August 15, 2014
Diabetes Education Better in a Group or Individually?
The Certified Diabetes Educators could learn from this study. I doubt they would see the value, as they like to work on an individual basis.
While the study was done in Ontario, Canada, it was carried out in a real-world situation and involved more than 75,000 patients. The only real flaw was they were unable to distinguish type 1 from type 2 diabetes, so the analyses could not be stratified by diabetes type. "However, the overwhelming majority of patients with diabetes in the population have type 2," they observe.
The study examining individual counseling for self-care in patients with diabetes vs. group education has found that the latter is associated with better outcomes. Senior author Baiju Shah, MD, PhD, of the Institute for Clinical Evaluative Sciences, Toronto, Ontario said, “We wanted to investigate in our population cohort what the differences were, based on individual appointments vs. the group-class approach, recognizing that the ministry of health and payers are pushing toward group programs because they're cheaper — you can treat more people with the same staff. We wanted to look at whether there was a clinical justification for that."

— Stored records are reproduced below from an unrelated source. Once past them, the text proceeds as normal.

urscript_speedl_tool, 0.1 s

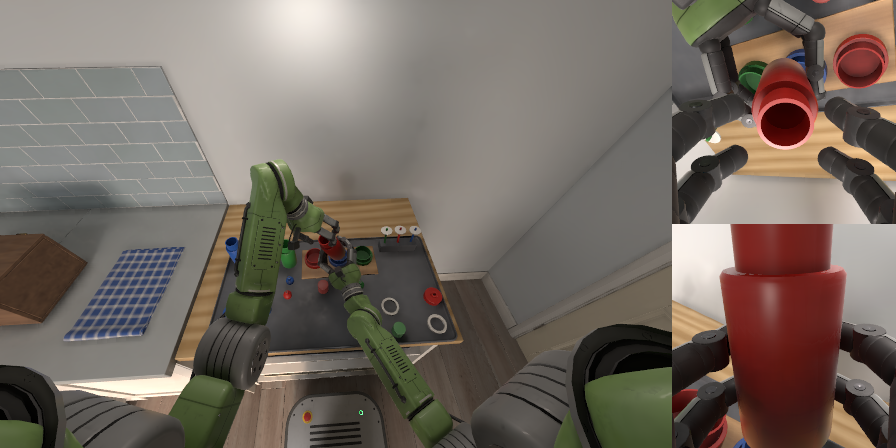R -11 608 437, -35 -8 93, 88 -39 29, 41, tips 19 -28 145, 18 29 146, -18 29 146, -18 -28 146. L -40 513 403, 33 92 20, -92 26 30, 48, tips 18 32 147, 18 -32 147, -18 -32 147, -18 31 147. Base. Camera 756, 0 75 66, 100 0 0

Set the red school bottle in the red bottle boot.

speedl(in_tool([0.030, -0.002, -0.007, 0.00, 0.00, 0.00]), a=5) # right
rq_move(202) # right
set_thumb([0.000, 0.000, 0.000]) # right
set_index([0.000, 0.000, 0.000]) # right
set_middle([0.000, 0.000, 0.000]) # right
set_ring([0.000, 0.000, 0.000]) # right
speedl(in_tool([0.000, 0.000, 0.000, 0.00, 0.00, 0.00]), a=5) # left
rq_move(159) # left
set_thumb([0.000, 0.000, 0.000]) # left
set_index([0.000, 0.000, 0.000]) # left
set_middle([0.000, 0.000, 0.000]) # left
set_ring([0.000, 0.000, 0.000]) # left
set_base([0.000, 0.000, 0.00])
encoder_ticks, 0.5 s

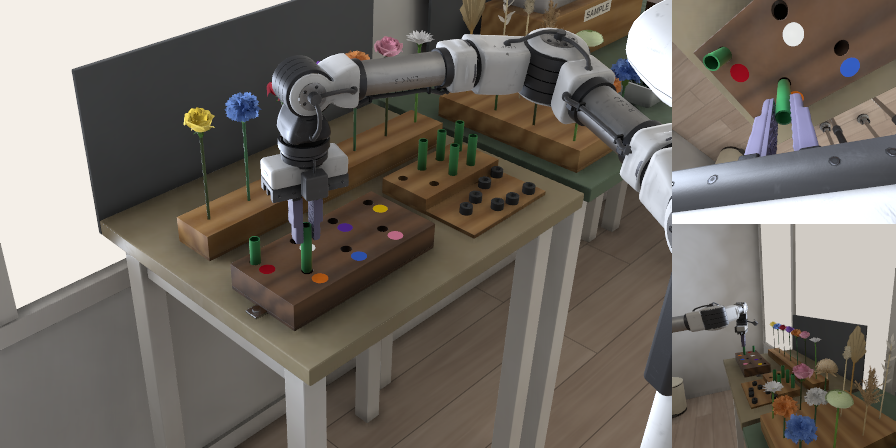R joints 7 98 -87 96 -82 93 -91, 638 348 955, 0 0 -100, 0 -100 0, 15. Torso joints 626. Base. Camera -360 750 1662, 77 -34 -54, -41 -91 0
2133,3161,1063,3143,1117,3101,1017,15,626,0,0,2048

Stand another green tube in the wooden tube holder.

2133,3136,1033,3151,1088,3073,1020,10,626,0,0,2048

They were pleased to find that not only is group education more efficient in terms of resource utilization, it actually leads to better care and better patient outcomes, so it's a win-win situation: you can save money and improve care. "There's been a little bit of clinical-trial data that compare different ways of delivering diabetes education, but there really hasn't been very much literature published in this area," Dr. Shah explained.
The study did find that those patients participating in group classes were less likely to visit the emergency room, to be hospitalized for hypo- or hyperglycemia, or to develop foot ulcers. Those in group-therapy were also more likely to have adequate HbA1c and lipid testing. Unfortunately, they were more likely to use statins than those in one-on-one care.
The research is published by Jeremiah Hwee, MSc, also of the Institute for Clinical Evaluative Sciences, and colleagues in the May/June issue of the Canadian Journal of Public Health.
The researchers identified all patients in Ontario who attended diabetes education programs in 2006 and were grouped according to the type of program they attended. Individual appointment numbers = 55,761
Group appointment numbers = 12,234
Mixture of both = 9,829
The diabetes self-education was provided by nurses and dietitians. The size of the group classes was generally five to 10 patients plus family members. There were some centers in smaller towns where the group program would be run once a month and all patients in the town with diabetes would attend.
The study used secondary data and had no direct access to patients, but other studies have been published suggesting visits tend to be longer. Many of these group sessions were a full day or half a day compared to 20 to 30 minutes for individual counseling.
Previous research has shown that the information received from group classes is rated as more useful by patients than that received at individual classes. It is also known that discussing diabetes with others can be very important and peer-to-peer interaction can reinforce what is learned.